Hier, la polémique a enflé avec le coup d’éclat du père Arthur, prêtre lillois et défenseur des Roms, qui a renvoyé sa médaille du mérite et déclaré qu’il allait «prier» pour que Sarkozy ait une «crise cardiaque», avant de regretter ces propos. «Mon désir, c’est que Dieu parle à son cœur. Je ne veux pas sa mort», a-t-il corrigé.

Dans le même temps, Stanislas Lalanne, évêque d’Avranches et Coutances, déclarait sur Europe 1 que «le travail de l’Eglise, c’est d’éveiller les consciences». Marc Stenger, évêque de Troyes et président de Pax Christi (Mouvement catholique international pour la paix), prépare de son côté «un texte de prise de position» : «Je ne suis pas en parfait accord avec les récentes mesures sur les migrants, les Roms, l’histoire des gens à qui on enlèverait leur nationalité et tout ça.»

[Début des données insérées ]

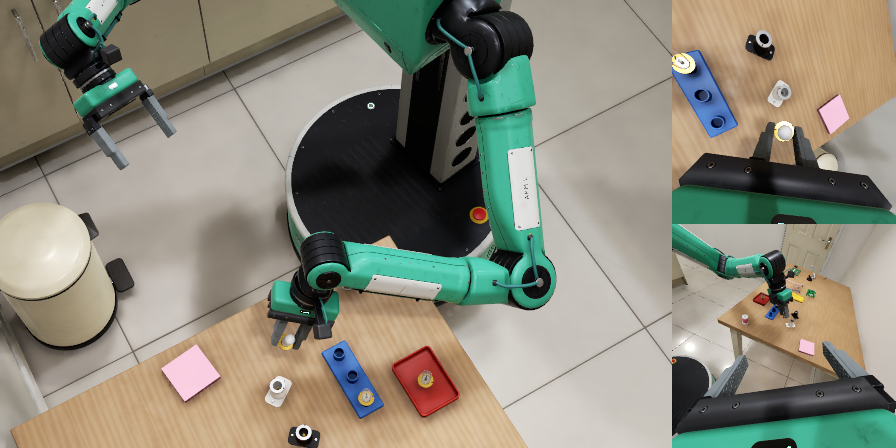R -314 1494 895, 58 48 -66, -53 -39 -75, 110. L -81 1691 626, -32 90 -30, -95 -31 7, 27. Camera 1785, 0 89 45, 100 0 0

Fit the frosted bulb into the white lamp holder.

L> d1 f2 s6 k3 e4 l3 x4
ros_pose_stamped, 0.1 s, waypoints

Bras de fer. Entre le locataire de l’Elysée et l’épiscopat français, les questions d’immigration, intégration et citoyenneté sont une pomme de discorde ancienne. En 2006, une loi sur l’immigration durcissant les conditions d’entrée et de séjour des étrangers, portée par le ministre de l’Intérieur Sarkozy, donne lieu à des échanges tendus avec les évêques. En 2007, nouveau texte et nouvelle fâcherie. Cette fois, c’est le projet de soumettre les candidats au regroupement familial à des tests ADN qui suscite la colère des catholiques.

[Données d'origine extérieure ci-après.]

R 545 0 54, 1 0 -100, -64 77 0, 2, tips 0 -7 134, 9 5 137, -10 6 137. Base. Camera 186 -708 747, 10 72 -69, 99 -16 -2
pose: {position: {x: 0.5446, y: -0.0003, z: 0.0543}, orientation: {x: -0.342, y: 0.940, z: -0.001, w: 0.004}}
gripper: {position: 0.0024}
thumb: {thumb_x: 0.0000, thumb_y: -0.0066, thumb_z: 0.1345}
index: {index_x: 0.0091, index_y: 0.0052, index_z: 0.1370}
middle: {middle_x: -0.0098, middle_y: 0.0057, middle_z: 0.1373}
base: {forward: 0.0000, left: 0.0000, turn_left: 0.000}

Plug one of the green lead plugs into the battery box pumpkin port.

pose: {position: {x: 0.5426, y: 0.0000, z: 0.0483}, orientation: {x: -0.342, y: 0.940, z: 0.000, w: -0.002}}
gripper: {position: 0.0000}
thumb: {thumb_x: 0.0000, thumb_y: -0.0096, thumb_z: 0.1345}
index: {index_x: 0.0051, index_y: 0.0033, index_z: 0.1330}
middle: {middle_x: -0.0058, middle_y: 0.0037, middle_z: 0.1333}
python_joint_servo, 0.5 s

Avec ses saillies contre les gens du voyage et les Roms, et son souhait de voir certains criminels «d’origine étrangère» déchus de la nationalité française, Nicolas Sarkozy s’est-il définitivement aliéné le Pape, les évêques, et tous les paroissiens ? «Chez les catholiques pratiquants, le FN fait des scores en dessous de la moyenne nationale», observe Henri Madelin. Comprendre que les effets de manche sécuritaires du chef de l’Etat le desservent plutôt. Il semble d’ailleurs qu’une partie des catholiques prenne ses distances vis-à-vis du pouvoir. Selon l’Ifop, le taux de catholiques pratiquants satisfaits de l’action du Président est passé de 61% en août 2009 à 47% en juillet 2010.

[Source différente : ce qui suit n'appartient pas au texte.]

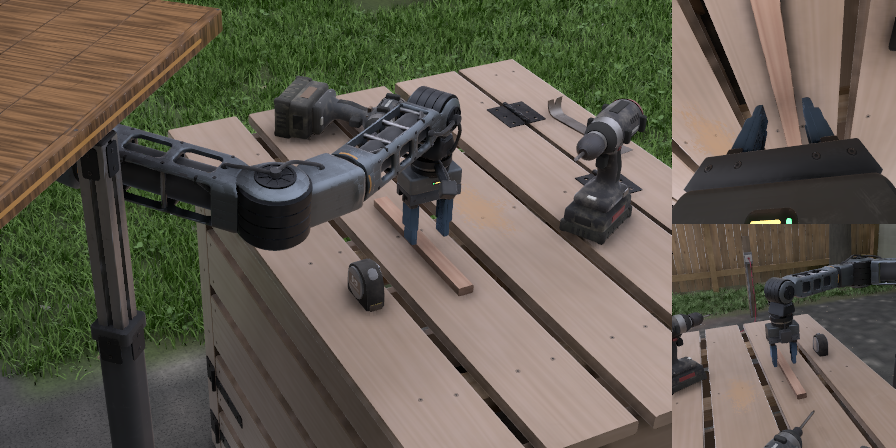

Nicolas Sarkozy semble avoir pris acte de ce désenchantement. Hier, Brice Hortefeux s’est dit disposé à recevoir le cardinal André Vingt-Trois. «Dans les prochaines semaines», a répondu ce dernier, rappelant qu’il «rencontre régulièrement» le ministre de l’Intérieur. «La position de l’Eglise est claire, et elle a été rappelée dimanche par le pape : […] le respect des personnes est impératif, il faut être disponible à une solidarité effective.»

Faut-il s’attendre à un nouveau bras de fer entre l’Eglise et l’Elysée, fin septembre, lors de la présentation au Parlement de la loi Besson sur l’immigration ? D’ores et déjà, la Pastorale des migrants – service de la Conférence des évêques de France – et Pax Christi mobilisent contre plusieurs dispositions du texte. Et c’était avant que le gouvernement n’annonce que les amendements sur la déchéance de la nationalité pourraient y prendre place.